One, the -EFY verbs are quite frequently regularized orthographically (contra (b)) as -IFY. That goes for the whole set. For petrifaction, NOAD2 lists petrification as just a variant (and I prefer it, despite the title of George Bernard Shaw’s wonderfully silly one-act play, “Passion, Poison, and Petrifaction”). For the rest, -IFICATION is a non-standard variant, but very very common (in ghits):
liquification, putrification, rarification, stupification
(even satisfication).
Two, even if you get -EFY right, you’re still likely to go for -fication rather than -faction (with the accompanying spellings). All of the following are amply attested:
liquefication, putrefication, rarefication, stupefication
Three, -IFY + -IFICATION, the combination of points one and two, is also amply attested:
liquify – liquification, putrify – putification, rarify – rarification, stupify – stupification
There are twiddles in all of this — standard spelling variations, like PETREFACTION ~ PETRIFACTION ~ PETRIFICATION, and a lot more. But the big picture is of very big regularities (like (a)), subregularities (like (d), -EFY predicting -EFACTION), and flat-out exceptions (like (b)).

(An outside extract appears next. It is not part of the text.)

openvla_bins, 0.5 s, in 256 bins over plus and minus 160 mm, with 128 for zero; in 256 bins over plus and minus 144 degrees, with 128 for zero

[Final digression. At this point, critics complain that “if only speakers knew the history of their language” or “if only English speakers knew the facts of Latin (or Greek)”, then they would know how to speak and write English correctly. These are remarkably foolish ideas, but that’s a topic for another time.]
September 1, 2011 at 3:23 pm |
If only things were different they wouldn’t be the same …
September 2, 2011 at 5:41 am |
The Ridger explains (in e-mail) that this comment was about my last digression, and that it involved a cultural reference I didn’t get:
So the sentiment is “If things were different, they wouldn’t be the way they are.” I suppose the opposition between same and different led to the unusual formulation in L&O.
September 3, 2011 at 3:42 pm |
“stupefy” does not mean to make to be stupid, but it seems posible that was the actual intent of the writer. So what noun would fill the bill for “made to be stupid”? Sorta like our education system is doing.
September 3, 2011 at 3:54 pm |
To mesns: Older -fy verbs often have drifted from straightforward causative or inchoative meanings to extended meanings, including those expressing analogies or similarities: ‘to make (or become) as if …’. So now to get a single verb conveying ‘make stupid’, you need to reach for something like the innovation stupidify (which is in fact attested in this sense, as well as in the sense ‘to make into nonsense’).